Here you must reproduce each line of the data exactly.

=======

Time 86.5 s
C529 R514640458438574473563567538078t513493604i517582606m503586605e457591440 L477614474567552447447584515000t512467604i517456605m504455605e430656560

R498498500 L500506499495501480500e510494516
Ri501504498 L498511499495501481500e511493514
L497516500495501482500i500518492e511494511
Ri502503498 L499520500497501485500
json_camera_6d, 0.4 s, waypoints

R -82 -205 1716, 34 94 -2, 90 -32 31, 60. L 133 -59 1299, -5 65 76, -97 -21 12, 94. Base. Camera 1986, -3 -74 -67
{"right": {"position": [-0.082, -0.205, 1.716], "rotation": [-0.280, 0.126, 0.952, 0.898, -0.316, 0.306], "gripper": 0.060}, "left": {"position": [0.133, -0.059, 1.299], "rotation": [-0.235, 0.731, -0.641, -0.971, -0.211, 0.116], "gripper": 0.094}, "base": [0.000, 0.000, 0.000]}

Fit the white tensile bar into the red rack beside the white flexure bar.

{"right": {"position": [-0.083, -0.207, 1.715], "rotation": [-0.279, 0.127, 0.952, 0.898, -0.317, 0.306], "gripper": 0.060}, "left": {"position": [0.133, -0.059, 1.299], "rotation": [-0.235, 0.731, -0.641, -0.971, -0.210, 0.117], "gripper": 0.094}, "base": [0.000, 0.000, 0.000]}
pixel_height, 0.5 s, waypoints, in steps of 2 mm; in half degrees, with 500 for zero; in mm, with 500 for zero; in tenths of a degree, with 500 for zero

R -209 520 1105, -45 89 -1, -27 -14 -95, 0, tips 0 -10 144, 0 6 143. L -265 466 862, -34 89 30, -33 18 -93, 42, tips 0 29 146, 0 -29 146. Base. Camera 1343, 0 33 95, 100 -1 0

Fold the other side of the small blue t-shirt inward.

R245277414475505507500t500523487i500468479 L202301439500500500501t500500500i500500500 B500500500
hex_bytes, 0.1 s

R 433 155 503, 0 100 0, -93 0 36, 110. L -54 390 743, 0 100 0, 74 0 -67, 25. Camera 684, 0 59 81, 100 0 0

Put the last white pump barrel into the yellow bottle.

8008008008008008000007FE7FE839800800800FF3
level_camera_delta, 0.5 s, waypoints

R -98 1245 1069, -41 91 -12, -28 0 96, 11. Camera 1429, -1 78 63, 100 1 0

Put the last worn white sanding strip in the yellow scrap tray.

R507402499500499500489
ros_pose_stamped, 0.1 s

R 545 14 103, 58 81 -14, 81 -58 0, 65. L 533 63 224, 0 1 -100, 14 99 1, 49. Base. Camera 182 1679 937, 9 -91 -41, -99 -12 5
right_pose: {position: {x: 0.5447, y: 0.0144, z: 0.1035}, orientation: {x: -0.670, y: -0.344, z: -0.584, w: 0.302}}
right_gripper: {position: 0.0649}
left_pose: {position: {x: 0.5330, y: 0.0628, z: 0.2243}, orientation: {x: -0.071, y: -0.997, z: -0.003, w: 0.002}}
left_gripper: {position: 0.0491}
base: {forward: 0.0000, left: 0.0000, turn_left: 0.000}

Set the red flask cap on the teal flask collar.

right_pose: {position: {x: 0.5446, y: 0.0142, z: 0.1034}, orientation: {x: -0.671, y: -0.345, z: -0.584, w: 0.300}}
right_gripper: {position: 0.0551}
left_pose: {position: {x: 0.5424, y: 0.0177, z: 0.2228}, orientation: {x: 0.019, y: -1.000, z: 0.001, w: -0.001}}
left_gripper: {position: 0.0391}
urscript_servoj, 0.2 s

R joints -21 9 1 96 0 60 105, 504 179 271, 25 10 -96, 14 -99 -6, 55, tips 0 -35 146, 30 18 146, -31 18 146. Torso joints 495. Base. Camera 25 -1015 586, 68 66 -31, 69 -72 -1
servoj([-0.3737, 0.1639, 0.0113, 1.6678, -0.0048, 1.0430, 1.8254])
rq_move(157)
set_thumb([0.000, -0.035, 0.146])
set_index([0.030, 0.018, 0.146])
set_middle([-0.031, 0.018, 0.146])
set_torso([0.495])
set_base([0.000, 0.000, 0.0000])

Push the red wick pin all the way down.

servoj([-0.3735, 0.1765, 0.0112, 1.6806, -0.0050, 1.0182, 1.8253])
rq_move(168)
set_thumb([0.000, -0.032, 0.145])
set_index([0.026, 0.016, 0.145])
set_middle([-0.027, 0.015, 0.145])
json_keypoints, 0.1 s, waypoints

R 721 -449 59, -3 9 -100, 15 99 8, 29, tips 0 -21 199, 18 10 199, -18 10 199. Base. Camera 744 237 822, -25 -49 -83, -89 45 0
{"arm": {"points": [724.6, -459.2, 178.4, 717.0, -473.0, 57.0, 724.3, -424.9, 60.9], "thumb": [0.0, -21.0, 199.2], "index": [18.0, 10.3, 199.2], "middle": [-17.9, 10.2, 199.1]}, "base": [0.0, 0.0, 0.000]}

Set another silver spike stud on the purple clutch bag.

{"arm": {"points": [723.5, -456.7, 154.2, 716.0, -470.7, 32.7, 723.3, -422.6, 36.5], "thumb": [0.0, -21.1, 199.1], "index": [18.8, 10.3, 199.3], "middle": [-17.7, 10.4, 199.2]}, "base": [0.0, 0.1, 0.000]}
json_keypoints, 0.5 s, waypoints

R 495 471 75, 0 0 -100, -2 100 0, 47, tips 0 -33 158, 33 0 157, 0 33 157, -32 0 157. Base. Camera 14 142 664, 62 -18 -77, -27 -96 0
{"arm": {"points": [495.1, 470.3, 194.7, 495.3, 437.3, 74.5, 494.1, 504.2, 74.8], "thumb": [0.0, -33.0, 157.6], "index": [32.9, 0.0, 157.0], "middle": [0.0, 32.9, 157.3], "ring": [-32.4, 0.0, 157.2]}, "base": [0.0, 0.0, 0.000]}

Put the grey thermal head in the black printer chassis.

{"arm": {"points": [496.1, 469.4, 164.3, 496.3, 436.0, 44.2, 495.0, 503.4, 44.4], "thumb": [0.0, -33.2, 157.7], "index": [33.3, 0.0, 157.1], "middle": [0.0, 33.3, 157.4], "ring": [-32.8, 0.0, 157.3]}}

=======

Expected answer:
Time 86.5 s
C529 R514640458438574473563567538078t513493604i517582606m503586605e457591440 L477614474567552447447584515000t512467604i517456605m504455605e430656560

R498498500 L500506499495501480500e510494516
Ri501504498 L498511499495501481500e511493514
L497516500495501482500i500518492e511494511
Ri502503498 L499520500497501485500
json_camera_6d, 0.4 s, waypoints

R -82 -205 1716, 34 94 -2, 90 -32 31, 60. L 133 -59 1299, -5 65 76, -97 -21 12, 94. Base. Camera 1986, -3 -74 -67
{"right": {"position": [-0.082, -0.205, 1.716], "rotation": [-0.280, 0.126, 0.952, 0.898, -0.316, 0.306], "gripper": 0.060}, "left": {"position": [0.133, -0.059, 1.299], "rotation": [-0.235, 0.731, -0.641, -0.971, -0.211, 0.116], "gripper": 0.094}, "base": [0.000, 0.000, 0.000]}

Fit the white tensile bar into the red rack beside the white flexure bar.

{"right": {"position": [-0.083, -0.207, 1.715], "rotation": [-0.279, 0.127, 0.952, 0.898, -0.317, 0.306], "gripper": 0.060}, "left": {"position": [0.133, -0.059, 1.299], "rotation": [-0.235, 0.731, -0.641, -0.971, -0.210, 0.117], "gripper": 0.094}, "base": [0.000, 0.000, 0.000]}
pixel_height, 0.5 s, waypoints, in steps of 2 mm; in half degrees, with 500 for zero; in mm, with 500 for zero; in tenths of a degree, with 500 for zero

R -209 520 1105, -45 89 -1, -27 -14 -95, 0, tips 0 -10 144, 0 6 143. L -265 466 862, -34 89 30, -33 18 -93, 42, tips 0 29 146, 0 -29 146. Base. Camera 1343, 0 33 95, 100 -1 0

Fold the other side of the small blue t-shirt inward.

R245277414475505507500t500523487i500468479 L202301439500500500501t500500500i500500500 B500500500
hex_bytes, 0.1 s

R 433 155 503, 0 100 0, -93 0 36, 110. L -54 390 743, 0 100 0, 74 0 -67, 25. Camera 684, 0 59 81, 100 0 0

Put the last white pump barrel into the yellow bottle.

8008008008008008000007FE7FE839800800800FF3
level_camera_delta, 0.5 s, waypoints

R -98 1245 1069, -41 91 -12, -28 0 96, 11. Camera 1429, -1 78 63, 100 1 0

Put the last worn white sanding strip in the yellow scrap tray.

R507402499500499500489
ros_pose_stamped, 0.1 s

R 545 14 103, 58 81 -14, 81 -58 0, 65. L 533 63 224, 0 1 -100, 14 99 1, 49. Base. Camera 182 1679 937, 9 -91 -41, -99 -12 5
right_pose: {position: {x: 0.5447, y: 0.0144, z: 0.1035}, orientation: {x: -0.670, y: -0.344, z: -0.584, w: 0.302}}
right_gripper: {position: 0.0649}
left_pose: {position: {x: 0.5330, y: 0.0628, z: 0.2243}, orientation: {x: -0.071, y: -0.997, z: -0.003, w: 0.002}}
left_gripper: {position: 0.0491}
base: {forward: 0.0000, left: 0.0000, turn_left: 0.000}

Set the red flask cap on the teal flask collar.

right_pose: {position: {x: 0.5446, y: 0.0142, z: 0.1034}, orientation: {x: -0.671, y: -0.345, z: -0.584, w: 0.300}}
right_gripper: {position: 0.0551}
left_pose: {position: {x: 0.5424, y: 0.0177, z: 0.2228}, orientation: {x: 0.019, y: -1.000, z: 0.001, w: -0.001}}
left_gripper: {position: 0.0391}
urscript_servoj, 0.2 s

R joints -21 9 1 96 0 60 105, 504 179 271, 25 10 -96, 14 -99 -6, 55, tips 0 -35 146, 30 18 146, -31 18 146. Torso joints 495. Base. Camera 25 -1015 586, 68 66 -31, 69 -72 -1
servoj([-0.3737, 0.1639, 0.0113, 1.6678, -0.0048, 1.0430, 1.8254])
rq_move(157)
set_thumb([0.000, -0.035, 0.146])
set_index([0.030, 0.018, 0.146])
set_middle([-0.031, 0.018, 0.146])
set_torso([0.495])
set_base([0.000, 0.000, 0.0000])

Push the red wick pin all the way down.

servoj([-0.3735, 0.1765, 0.0112, 1.6806, -0.0050, 1.0182, 1.8253])
rq_move(168)
set_thumb([0.000, -0.032, 0.145])
set_index([0.026, 0.016, 0.145])
set_middle([-0.027, 0.015, 0.145])
json_keypoints, 0.1 s, waypoints

R 721 -449 59, -3 9 -100, 15 99 8, 29, tips 0 -21 199, 18 10 199, -18 10 199. Base. Camera 744 237 822, -25 -49 -83, -89 45 0
{"arm": {"points": [724.6, -459.2, 178.4, 717.0, -473.0, 57.0, 724.3, -424.9, 60.9], "thumb": [0.0, -21.0, 199.2], "index": [18.0, 10.3, 199.2], "middle": [-17.9, 10.2, 199.1]}, "base": [0.0, 0.0, 0.000]}

Set another silver spike stud on the purple clutch bag.

{"arm": {"points": [723.5, -456.7, 154.2, 716.0, -470.7, 32.7, 723.3, -422.6, 36.5], "thumb": [0.0, -21.1, 199.1], "index": [18.8, 10.3, 199.3], "middle": [-17.7, 10.4, 199.2]}, "base": [0.0, 0.1, 0.000]}
json_keypoints, 0.5 s, waypoints

R 495 471 75, 0 0 -100, -2 100 0, 47, tips 0 -33 158, 33 0 157, 0 33 157, -32 0 157. Base. Camera 14 142 664, 62 -18 -77, -27 -96 0
{"arm": {"points": [495.1, 470.3, 194.7, 495.3, 437.3, 74.5, 494.1, 504.2, 74.8], "thumb": [0.0, -33.0, 157.6], "index": [32.9, 0.0, 157.0], "middle": [0.0, 32.9, 157.3], "ring": [-32.4, 0.0, 157.2]}, "base": [0.0, 0.0, 0.000]}

Put the grey thermal head in the black printer chassis.

{"arm": {"points": [496.1, 469.4, 164.3, 496.3, 436.0, 44.2, 495.0, 503.4, 44.4], "thumb": [0.0, -33.2, 157.7], "index": [33.3, 0.0, 157.1], "middle": [0.0, 33.3, 157.4], "ring": [-32.8, 0.0, 157.3]}}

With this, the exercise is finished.